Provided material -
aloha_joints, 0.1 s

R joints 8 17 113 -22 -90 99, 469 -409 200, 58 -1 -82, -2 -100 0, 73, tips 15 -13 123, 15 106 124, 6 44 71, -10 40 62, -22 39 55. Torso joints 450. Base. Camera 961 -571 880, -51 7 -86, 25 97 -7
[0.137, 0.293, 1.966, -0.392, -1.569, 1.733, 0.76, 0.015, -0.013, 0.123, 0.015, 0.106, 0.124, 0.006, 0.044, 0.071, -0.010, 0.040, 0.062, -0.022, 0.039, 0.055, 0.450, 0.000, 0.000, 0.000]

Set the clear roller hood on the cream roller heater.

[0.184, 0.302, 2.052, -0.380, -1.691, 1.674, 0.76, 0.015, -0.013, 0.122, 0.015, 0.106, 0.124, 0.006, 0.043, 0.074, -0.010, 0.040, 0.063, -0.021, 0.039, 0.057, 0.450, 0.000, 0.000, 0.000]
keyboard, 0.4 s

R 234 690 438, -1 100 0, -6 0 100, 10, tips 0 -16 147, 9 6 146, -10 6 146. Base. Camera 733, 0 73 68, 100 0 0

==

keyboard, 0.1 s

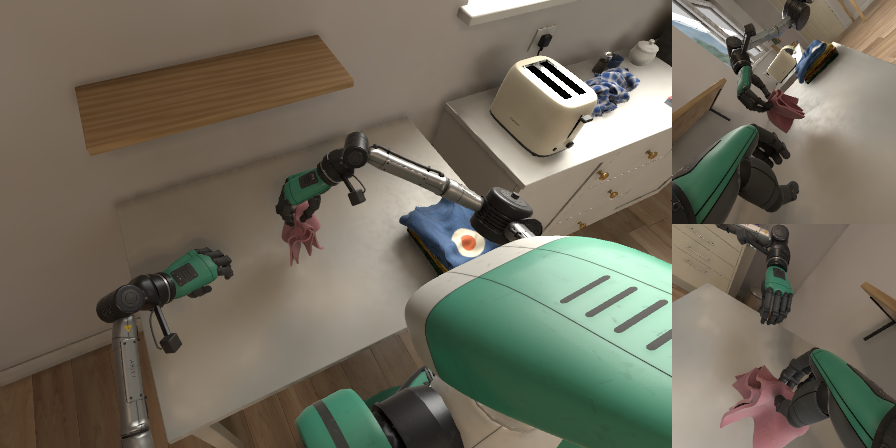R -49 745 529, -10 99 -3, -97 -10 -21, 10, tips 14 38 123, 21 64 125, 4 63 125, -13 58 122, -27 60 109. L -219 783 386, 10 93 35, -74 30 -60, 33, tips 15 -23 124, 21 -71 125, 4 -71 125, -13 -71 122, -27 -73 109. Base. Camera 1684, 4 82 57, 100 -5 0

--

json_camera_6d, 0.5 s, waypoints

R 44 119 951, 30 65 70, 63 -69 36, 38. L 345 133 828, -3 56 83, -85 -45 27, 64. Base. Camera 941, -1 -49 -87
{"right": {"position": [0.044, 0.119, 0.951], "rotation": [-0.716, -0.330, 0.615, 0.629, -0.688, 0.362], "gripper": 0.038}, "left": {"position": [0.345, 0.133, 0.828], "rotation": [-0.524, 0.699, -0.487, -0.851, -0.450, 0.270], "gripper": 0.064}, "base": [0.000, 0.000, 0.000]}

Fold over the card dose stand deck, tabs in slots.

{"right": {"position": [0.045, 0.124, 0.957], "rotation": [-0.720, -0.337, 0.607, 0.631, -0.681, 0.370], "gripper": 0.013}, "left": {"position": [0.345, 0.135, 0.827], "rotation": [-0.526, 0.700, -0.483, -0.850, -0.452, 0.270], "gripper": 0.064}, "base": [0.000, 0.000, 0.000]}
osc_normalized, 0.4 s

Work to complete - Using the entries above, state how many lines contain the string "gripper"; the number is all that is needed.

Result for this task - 2